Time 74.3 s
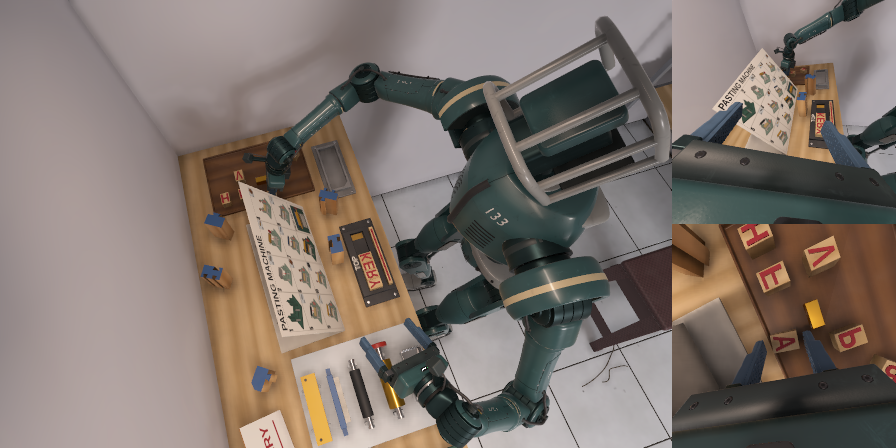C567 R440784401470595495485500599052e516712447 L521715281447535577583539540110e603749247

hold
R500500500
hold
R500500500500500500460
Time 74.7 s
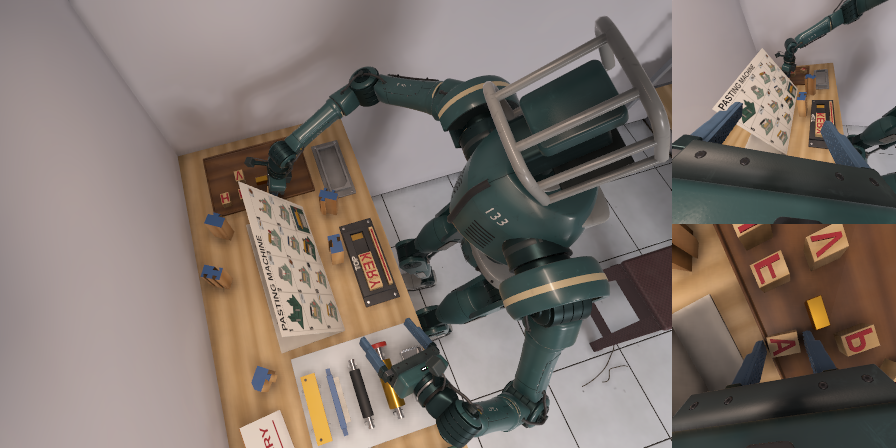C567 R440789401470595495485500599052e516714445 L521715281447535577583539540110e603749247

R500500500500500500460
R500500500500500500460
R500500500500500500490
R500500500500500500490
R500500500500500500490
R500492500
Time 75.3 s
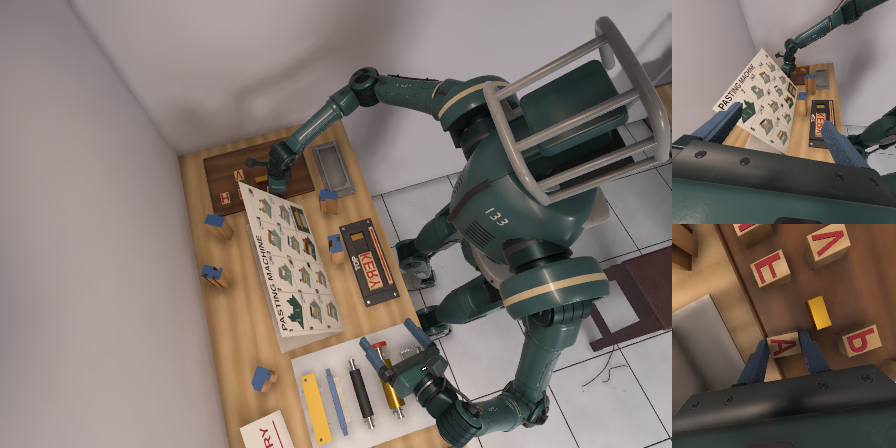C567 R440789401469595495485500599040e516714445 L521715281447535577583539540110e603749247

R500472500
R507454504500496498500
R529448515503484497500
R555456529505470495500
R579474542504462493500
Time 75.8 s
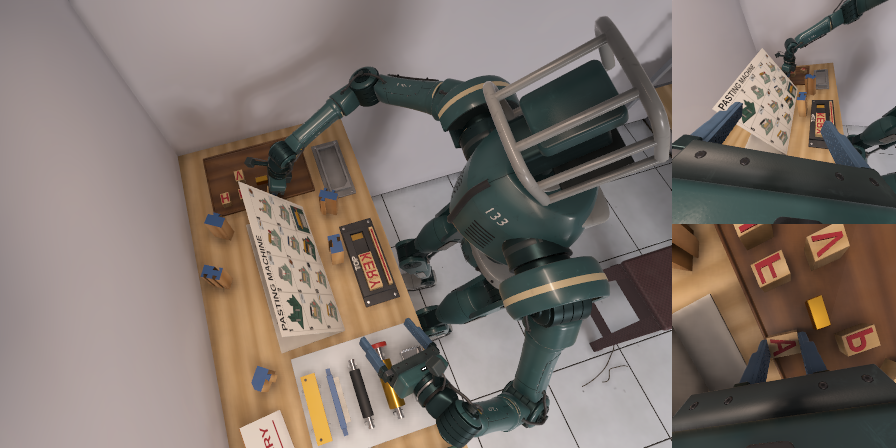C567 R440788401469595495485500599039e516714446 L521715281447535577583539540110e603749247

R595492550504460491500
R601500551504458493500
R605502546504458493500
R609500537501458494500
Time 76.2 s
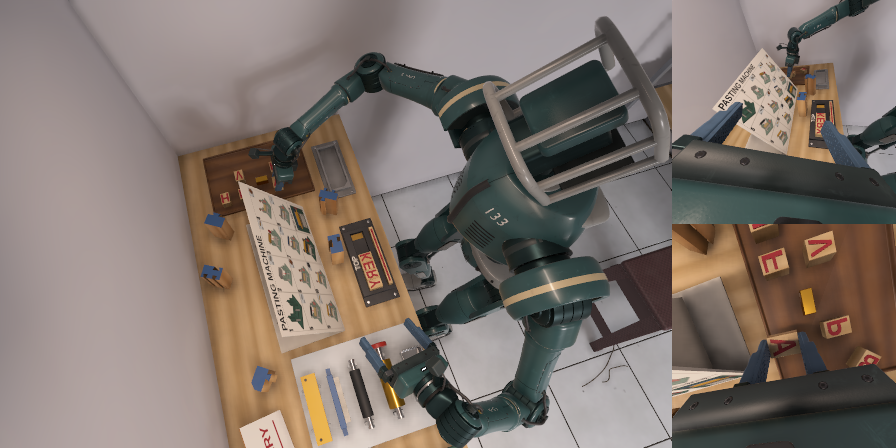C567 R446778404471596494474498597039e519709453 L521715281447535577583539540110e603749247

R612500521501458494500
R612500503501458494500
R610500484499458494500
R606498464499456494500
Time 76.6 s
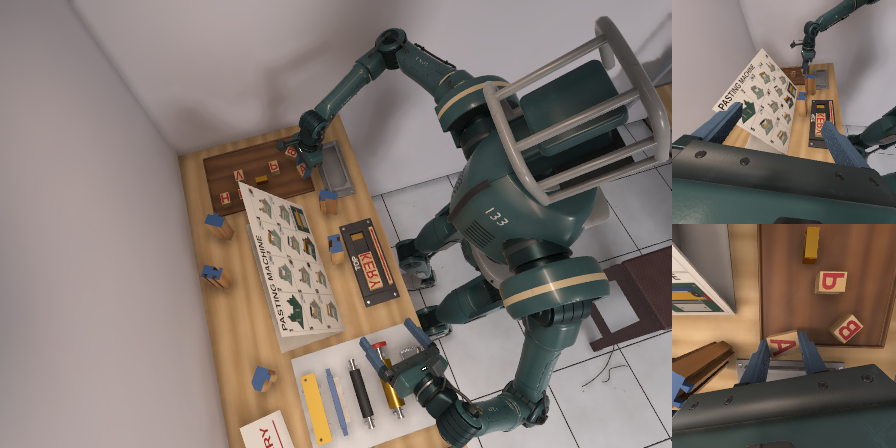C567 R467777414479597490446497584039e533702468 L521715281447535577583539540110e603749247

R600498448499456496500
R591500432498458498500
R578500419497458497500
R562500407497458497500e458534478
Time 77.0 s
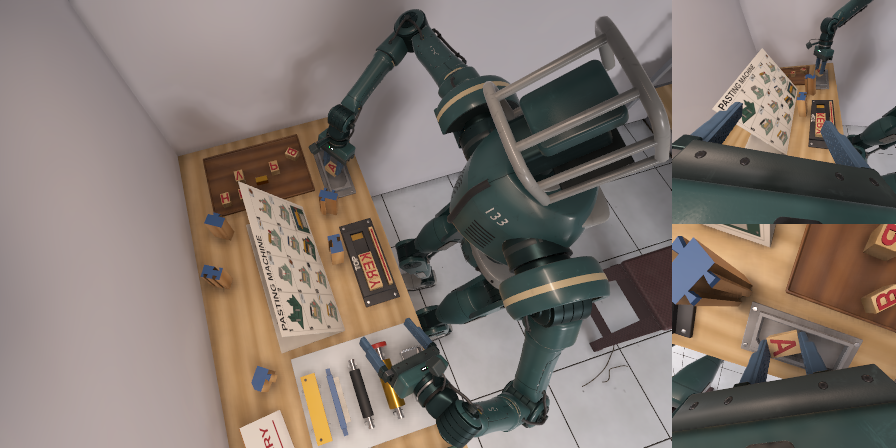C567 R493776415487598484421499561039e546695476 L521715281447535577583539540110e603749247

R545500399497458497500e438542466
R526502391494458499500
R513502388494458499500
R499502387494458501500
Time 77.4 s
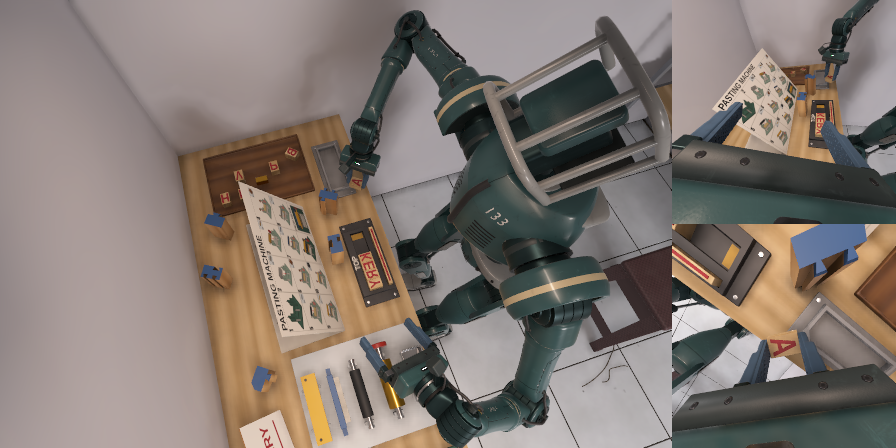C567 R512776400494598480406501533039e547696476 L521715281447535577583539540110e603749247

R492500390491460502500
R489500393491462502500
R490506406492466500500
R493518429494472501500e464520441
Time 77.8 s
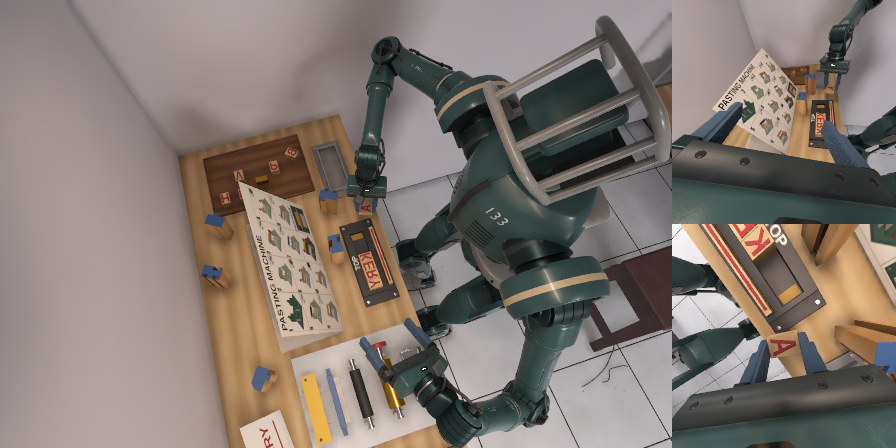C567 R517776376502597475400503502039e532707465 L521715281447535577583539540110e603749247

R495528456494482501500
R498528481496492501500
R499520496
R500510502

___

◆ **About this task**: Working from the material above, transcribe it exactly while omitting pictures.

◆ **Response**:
Time 74.3 s
C567 R440784401470595495485500599052e516712447 L521715281447535577583539540110e603749247

hold
R500500500
hold
R500500500500500500460
Time 74.7 s
C567 R440789401470595495485500599052e516714445 L521715281447535577583539540110e603749247

R500500500500500500460
R500500500500500500460
R500500500500500500490
R500500500500500500490
R500500500500500500490
R500492500
Time 75.3 s
C567 R440789401469595495485500599040e516714445 L521715281447535577583539540110e603749247

R500472500
R507454504500496498500
R529448515503484497500
R555456529505470495500
R579474542504462493500
Time 75.8 s
C567 R440788401469595495485500599039e516714446 L521715281447535577583539540110e603749247

R595492550504460491500
R601500551504458493500
R605502546504458493500
R609500537501458494500
Time 76.2 s
C567 R446778404471596494474498597039e519709453 L521715281447535577583539540110e603749247

R612500521501458494500
R612500503501458494500
R610500484499458494500
R606498464499456494500
Time 76.6 s
C567 R467777414479597490446497584039e533702468 L521715281447535577583539540110e603749247

R600498448499456496500
R591500432498458498500
R578500419497458497500
R562500407497458497500e458534478
Time 77.0 s
C567 R493776415487598484421499561039e546695476 L521715281447535577583539540110e603749247

R545500399497458497500e438542466
R526502391494458499500
R513502388494458499500
R499502387494458501500
Time 77.4 s
C567 R512776400494598480406501533039e547696476 L521715281447535577583539540110e603749247

R492500390491460502500
R489500393491462502500
R490506406492466500500
R493518429494472501500e464520441
Time 77.8 s
C567 R517776376502597475400503502039e532707465 L521715281447535577583539540110e603749247

R495528456494482501500
R498528481496492501500
R499520496
R500510502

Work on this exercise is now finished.